Zhang Changwei, Zhong Yang, Tao Zhi-Guo, Qin Xinming, Shang Honghui, Lan Zhenggang, Prezhdo Oleg V, Gong Xin-Gao, Chu Weibin, Xiang Hongjun
Key Laboratory of Computational Physical Sciences (Ministry of Education), Institute of Computational Physical Sciences, State Key Laboratory of Surface Physics, and Department of Physics, Fudan University, Shanghai, 200433, China.
Key Laboratory of Precision and Intelligent Chemistry, Hefei National Research Center for Physical Sciences at the Microscale, University of Science and Technology of China, Hefei, Anhui, 230026, China.
Nat Commun. 2025 Feb 27;16(1):2033. doi: 10.1038/s41467-025-57328-1.

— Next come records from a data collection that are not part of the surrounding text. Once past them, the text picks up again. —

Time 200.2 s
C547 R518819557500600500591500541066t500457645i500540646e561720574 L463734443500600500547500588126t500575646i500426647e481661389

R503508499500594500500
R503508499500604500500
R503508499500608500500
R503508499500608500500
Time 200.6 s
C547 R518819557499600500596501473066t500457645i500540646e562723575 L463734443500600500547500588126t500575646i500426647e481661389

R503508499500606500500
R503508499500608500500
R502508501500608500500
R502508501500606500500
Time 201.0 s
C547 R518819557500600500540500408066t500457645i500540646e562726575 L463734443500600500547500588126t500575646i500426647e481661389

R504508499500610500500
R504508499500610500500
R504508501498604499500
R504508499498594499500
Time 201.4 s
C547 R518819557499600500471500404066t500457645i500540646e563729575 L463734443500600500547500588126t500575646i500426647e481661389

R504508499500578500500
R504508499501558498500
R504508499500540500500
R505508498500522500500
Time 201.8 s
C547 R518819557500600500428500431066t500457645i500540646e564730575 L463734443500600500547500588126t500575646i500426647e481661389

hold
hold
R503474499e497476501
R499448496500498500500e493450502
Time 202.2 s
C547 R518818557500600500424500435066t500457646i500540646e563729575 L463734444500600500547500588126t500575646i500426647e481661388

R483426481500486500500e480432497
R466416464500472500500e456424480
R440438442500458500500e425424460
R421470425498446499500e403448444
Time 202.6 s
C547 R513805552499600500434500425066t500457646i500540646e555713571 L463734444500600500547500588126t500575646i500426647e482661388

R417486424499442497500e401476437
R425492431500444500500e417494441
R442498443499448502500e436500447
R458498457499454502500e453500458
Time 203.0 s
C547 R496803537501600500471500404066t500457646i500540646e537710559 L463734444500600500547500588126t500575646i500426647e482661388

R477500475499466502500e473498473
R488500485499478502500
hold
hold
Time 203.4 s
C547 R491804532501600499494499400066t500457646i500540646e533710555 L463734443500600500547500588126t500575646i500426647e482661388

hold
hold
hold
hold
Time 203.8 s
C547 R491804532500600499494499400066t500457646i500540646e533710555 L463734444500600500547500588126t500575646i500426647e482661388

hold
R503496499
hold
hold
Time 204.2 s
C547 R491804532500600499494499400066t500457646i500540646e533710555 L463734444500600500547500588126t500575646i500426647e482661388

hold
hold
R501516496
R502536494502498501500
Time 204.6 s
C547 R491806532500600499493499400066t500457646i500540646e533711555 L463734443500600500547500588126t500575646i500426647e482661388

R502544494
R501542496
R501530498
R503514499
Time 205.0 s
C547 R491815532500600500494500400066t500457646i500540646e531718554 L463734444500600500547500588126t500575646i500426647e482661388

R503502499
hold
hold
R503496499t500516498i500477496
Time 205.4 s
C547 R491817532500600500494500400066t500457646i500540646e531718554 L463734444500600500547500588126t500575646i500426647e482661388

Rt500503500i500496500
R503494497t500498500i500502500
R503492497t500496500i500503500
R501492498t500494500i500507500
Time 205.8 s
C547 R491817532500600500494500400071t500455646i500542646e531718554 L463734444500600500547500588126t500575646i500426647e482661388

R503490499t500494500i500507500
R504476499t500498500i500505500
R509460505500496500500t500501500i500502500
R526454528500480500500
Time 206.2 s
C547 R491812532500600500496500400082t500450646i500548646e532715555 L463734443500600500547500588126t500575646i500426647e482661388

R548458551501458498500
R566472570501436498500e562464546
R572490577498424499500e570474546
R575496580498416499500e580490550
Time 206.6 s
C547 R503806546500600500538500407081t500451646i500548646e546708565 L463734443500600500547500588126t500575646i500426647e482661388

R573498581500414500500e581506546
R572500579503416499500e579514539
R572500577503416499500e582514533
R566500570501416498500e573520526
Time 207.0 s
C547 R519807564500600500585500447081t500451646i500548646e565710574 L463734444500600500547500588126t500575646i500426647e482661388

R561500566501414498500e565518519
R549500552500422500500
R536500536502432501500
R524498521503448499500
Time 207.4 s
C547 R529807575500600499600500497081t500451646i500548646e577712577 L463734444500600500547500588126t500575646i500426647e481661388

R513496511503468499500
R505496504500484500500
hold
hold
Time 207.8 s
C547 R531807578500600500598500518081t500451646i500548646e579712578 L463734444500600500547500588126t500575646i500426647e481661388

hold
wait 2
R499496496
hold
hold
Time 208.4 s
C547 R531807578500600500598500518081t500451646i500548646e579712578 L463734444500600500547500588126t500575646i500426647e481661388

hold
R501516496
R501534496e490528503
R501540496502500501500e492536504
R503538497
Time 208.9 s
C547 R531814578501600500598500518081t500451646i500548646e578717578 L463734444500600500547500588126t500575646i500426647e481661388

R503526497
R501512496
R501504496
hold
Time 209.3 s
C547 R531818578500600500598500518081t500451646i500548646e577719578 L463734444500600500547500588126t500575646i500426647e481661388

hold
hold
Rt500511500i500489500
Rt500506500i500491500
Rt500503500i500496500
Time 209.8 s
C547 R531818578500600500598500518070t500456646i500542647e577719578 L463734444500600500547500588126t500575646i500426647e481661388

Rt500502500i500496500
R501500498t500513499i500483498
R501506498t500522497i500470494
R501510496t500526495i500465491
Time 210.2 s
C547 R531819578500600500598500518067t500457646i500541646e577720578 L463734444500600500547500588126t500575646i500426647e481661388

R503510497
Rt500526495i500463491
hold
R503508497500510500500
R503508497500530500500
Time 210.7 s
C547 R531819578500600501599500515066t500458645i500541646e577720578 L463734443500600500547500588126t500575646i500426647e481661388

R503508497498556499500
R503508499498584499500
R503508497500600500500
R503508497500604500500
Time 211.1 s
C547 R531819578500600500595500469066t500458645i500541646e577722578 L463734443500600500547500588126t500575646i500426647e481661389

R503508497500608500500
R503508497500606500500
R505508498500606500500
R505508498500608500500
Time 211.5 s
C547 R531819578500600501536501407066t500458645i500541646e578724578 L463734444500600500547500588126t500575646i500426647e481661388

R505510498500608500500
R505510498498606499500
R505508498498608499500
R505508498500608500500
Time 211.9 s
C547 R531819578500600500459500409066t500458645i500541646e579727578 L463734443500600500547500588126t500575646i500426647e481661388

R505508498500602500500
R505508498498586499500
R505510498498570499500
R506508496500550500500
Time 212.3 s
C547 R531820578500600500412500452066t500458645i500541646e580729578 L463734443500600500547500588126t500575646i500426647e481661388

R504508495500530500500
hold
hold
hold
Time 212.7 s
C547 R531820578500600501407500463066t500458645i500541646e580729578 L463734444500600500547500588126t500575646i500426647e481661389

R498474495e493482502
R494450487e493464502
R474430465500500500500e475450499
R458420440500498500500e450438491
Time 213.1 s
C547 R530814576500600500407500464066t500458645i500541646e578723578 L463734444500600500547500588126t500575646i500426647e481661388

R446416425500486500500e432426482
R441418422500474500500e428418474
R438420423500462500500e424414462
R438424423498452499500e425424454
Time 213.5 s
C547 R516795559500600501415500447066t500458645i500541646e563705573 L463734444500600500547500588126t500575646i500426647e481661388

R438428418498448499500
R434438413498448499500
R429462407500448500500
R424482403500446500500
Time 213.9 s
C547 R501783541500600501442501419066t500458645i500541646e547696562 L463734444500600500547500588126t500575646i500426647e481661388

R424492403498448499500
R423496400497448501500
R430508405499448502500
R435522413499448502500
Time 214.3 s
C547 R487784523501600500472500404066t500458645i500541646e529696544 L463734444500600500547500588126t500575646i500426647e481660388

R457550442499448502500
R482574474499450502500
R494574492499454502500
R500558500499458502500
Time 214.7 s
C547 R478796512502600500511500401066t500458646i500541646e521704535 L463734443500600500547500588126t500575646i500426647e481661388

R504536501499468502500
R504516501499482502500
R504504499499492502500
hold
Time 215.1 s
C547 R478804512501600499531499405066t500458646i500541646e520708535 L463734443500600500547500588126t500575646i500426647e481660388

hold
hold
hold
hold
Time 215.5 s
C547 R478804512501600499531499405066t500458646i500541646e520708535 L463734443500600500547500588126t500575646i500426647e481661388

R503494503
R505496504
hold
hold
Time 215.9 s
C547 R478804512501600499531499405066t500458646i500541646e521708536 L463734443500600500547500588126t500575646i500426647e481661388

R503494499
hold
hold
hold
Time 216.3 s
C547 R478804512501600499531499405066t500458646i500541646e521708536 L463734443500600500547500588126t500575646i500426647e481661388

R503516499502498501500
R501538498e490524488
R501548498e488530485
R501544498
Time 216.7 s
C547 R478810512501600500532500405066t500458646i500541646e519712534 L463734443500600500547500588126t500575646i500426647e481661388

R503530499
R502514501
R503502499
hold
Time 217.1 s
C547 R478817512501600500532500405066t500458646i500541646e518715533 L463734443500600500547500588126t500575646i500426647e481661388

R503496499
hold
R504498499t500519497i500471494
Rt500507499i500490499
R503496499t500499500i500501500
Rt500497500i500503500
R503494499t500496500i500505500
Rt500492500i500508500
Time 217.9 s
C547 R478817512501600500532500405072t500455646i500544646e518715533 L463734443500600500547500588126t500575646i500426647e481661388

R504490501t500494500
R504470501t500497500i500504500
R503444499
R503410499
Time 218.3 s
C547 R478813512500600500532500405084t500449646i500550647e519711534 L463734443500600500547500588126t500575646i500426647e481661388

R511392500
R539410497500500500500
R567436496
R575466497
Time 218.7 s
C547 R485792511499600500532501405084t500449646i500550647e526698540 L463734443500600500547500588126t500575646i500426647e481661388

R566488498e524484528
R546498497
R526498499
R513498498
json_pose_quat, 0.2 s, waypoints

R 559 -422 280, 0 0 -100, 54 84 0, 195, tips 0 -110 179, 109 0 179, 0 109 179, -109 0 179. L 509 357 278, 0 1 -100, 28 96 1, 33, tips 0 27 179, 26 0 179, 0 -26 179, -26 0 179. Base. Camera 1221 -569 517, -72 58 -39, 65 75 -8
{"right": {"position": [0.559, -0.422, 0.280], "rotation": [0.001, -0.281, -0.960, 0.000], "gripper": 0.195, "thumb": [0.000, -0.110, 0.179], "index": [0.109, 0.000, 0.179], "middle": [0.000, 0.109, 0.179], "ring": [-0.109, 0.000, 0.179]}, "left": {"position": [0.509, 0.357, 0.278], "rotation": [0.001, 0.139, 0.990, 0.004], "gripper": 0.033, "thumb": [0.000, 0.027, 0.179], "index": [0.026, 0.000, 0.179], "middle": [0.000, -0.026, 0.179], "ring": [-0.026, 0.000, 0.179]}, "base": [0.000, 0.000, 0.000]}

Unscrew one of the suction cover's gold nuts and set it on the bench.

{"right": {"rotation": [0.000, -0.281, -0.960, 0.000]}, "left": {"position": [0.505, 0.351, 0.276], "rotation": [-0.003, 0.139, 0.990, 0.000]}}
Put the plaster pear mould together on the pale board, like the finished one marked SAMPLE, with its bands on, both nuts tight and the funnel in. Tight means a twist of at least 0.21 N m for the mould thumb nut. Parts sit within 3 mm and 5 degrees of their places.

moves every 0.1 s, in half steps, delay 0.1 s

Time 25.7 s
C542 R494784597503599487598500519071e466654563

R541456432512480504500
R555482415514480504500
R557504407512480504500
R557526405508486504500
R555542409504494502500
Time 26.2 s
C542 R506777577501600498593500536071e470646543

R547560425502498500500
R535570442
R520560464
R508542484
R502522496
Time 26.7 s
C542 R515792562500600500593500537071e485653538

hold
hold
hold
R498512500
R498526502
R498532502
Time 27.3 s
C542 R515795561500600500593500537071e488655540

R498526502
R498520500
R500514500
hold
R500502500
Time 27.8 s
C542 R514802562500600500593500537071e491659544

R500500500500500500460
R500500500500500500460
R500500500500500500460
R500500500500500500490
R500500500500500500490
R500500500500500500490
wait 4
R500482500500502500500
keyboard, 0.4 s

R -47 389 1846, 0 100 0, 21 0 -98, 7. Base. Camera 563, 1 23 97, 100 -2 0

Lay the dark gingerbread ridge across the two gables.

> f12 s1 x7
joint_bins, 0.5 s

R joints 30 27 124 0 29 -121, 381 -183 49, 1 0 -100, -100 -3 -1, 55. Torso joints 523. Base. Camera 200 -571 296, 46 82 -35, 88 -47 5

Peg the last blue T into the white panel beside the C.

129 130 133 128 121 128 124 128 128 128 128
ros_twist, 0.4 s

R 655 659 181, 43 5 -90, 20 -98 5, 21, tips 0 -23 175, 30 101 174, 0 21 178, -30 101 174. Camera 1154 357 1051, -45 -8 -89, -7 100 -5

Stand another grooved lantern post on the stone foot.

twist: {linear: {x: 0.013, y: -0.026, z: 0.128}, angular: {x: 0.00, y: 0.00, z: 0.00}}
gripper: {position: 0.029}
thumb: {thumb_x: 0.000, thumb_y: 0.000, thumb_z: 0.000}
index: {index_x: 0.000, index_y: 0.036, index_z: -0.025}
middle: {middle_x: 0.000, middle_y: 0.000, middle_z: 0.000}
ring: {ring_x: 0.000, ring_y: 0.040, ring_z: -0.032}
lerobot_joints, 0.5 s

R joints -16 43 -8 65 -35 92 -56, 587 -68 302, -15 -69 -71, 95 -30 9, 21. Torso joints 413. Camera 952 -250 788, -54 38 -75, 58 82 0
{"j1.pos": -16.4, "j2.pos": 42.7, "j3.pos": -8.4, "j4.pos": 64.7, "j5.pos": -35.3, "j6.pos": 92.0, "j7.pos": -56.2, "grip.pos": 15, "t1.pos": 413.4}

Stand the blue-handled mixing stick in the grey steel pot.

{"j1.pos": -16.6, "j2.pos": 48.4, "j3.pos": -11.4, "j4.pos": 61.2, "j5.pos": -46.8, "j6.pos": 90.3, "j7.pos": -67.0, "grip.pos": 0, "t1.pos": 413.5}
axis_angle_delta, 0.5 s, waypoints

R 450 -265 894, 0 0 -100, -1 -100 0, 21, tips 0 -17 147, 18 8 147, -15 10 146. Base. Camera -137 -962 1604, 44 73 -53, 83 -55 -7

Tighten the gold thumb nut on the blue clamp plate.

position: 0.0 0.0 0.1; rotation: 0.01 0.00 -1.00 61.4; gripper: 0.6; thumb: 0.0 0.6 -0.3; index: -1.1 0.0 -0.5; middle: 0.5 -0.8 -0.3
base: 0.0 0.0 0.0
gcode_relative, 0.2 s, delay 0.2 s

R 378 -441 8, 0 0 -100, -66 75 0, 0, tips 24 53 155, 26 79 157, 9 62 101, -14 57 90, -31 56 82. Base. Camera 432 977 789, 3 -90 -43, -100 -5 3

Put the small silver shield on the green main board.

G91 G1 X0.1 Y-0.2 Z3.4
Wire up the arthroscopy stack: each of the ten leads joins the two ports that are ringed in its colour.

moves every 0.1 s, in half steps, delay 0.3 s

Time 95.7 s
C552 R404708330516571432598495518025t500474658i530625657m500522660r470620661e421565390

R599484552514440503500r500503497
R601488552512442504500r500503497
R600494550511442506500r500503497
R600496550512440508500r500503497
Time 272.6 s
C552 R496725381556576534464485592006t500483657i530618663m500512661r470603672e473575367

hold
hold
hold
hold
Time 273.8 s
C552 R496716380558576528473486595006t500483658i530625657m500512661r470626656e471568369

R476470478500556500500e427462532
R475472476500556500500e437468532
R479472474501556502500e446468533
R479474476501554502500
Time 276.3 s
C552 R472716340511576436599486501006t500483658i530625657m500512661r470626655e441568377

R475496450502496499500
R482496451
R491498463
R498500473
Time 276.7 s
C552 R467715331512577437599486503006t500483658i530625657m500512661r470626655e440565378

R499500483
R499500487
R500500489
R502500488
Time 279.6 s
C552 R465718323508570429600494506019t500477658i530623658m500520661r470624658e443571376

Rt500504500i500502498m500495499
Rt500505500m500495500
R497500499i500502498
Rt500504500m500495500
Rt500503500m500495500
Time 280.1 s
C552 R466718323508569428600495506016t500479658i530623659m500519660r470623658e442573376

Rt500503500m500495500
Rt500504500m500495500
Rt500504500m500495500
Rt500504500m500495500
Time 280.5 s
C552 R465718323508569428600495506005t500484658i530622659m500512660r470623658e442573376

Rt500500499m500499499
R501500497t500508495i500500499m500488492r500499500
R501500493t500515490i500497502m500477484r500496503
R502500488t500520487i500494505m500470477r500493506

Non-adiabatic molecular dynamics (NAMD) simulations have become an indispensable tool for investigating excited-state dynamics in solids. In this work, we propose a general framework, NAMD (Neural-Network Non-Adiabatic Molecular Dynamics), which employs an E(3)-equivariant deep neural Hamiltonian to boost the accuracy and efficiency of NAMD simulations. Distinct from conventional machine learning methods that predict key quantities in NAMD, NAMD computes these quantities directly with a deep neural Hamiltonian, ensuring excellent accuracy, efficiency, and consistency. NAMD not only achieves impressive efficiency in performing NAMD simulations at the hybrid functional level within the framework of the classical path approximation (CPA), but also demonstrates great potential in predicting non-adiabatic coupling vectors and suggests a method to go beyond CPA. Furthermore, NAMD demonstrates excellent generalizability and enables seamless integration with advanced NAMD techniques and infrastructures. Taking several extensively investigated semiconductors as the prototypical system, we successfully simulate carrier recombination in both pristine and defective systems at large scales where conventional NAMD often significantly underestimates or even qualitatively incorrectly predicts lifetimes. This framework offers a reliable and efficient approach for conducting accurate NAMD simulations across various condensed materials.
非绝热分子动力学(NAMD)模拟已成为研究固体中激发态动力学不可或缺的工具。在这项工作中,我们提出了一个通用框架,即NAMD(神经网络非绝热分子动力学),它采用E(3)等变深度神经哈密顿量来提高NAMD模拟的准确性和效率。与预测NAMD中关键量的传统机器学习方法不同,NAMD通过深度神经哈密顿量直接计算这些量,确保了出色的准确性、效率和一致性。NAMD不仅在经典路径近似(CPA)框架内的混合泛函水平上执行NAMD模拟时实现了令人印象深刻的效率,还在预测非绝热耦合矢量方面展现出巨大潜力,并提出了一种超越CPA的方法。此外,NAMD具有出色的通用性,能够与先进的NAMD技术和基础设施无缝集成。以几种经过广泛研究的半导体作为典型系统,我们成功地在大尺度上模拟了原始和缺陷系统中的载流子复合,而传统的NAMD通常会显著低估甚至定性地错误预测寿命。该框架为在各种凝聚态材料中进行准确的NAMD模拟提供了一种可靠且高效的方法。